RAG systems treat knowledge as disconnected chunks and rely purely on vector similarity to find relevant context. This works for simple lookups but breaks down when agents need to reason across multiple pieces of information or remember previous interactions. The core issue is architectural: RAG retrofits context onto stateless systems rather than building with memory as a foundation.

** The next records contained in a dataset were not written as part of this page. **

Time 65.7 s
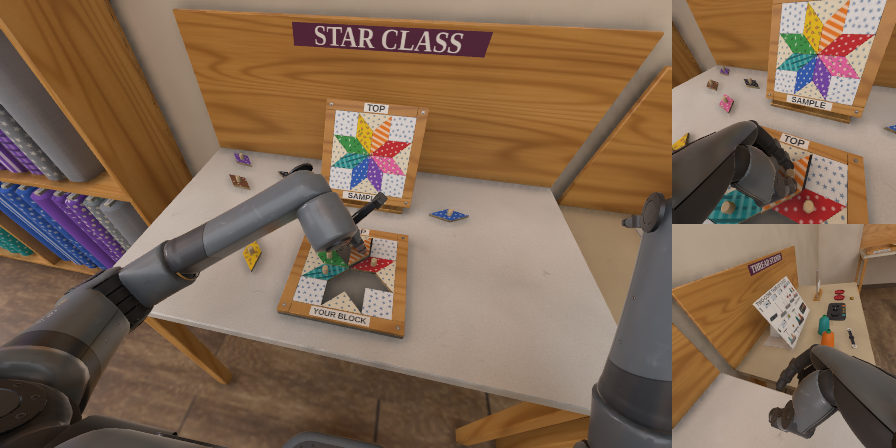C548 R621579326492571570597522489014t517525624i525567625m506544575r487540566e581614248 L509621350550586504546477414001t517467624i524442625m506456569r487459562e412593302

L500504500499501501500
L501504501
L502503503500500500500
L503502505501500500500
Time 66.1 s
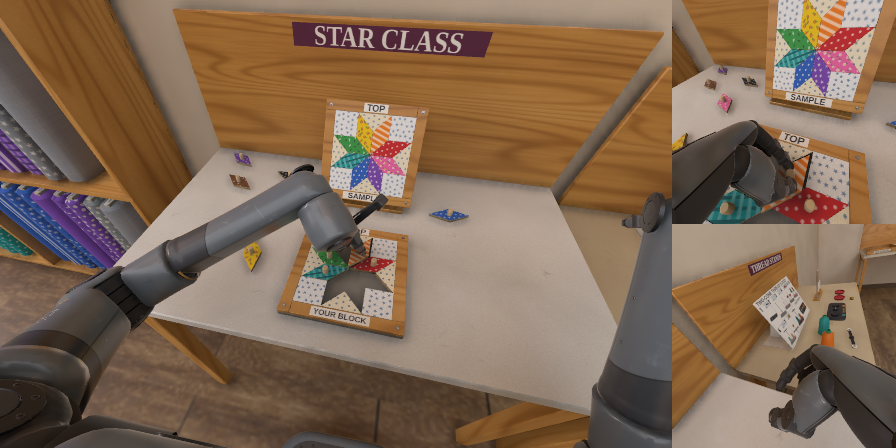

This talk demonstrates an alternative approach using cognee, an open-source Python library that combines knowledge graphs with vector search to create persistent memory. I'll start by showing the basic API, which reduces the typical RAG boilerplate to a few lines of async Python. From there, we'll look at what happens under the hood: how documents get transformed into graph structures, how the ECL pipeline (Extract, Cognify, Load) processes different data types, and how queries traverse both graph relationships and vector similarity.
The live coding portion will build a working memory system using Kuzu for the graph layer and LanceDB for vectors, with Ollama providing local LLM inference. No API keys or cloud services required. I'll walk through adding unstructured data and executing searches that combine graph traversal with semantic matching.
We'll also cover practical considerations: when graph-based retrieval outperforms pure vector search, how to define custom ontologies for domain-specific applications, and the tradeoffs between different strategies. The talk concludes with a brief look at feedback mechanisms that allow the memory layer to improve over time based on user corrections.
Attendees will leave with working code they can run locally and a clear understanding of how memory-first architecture makes sense against RAG approaches.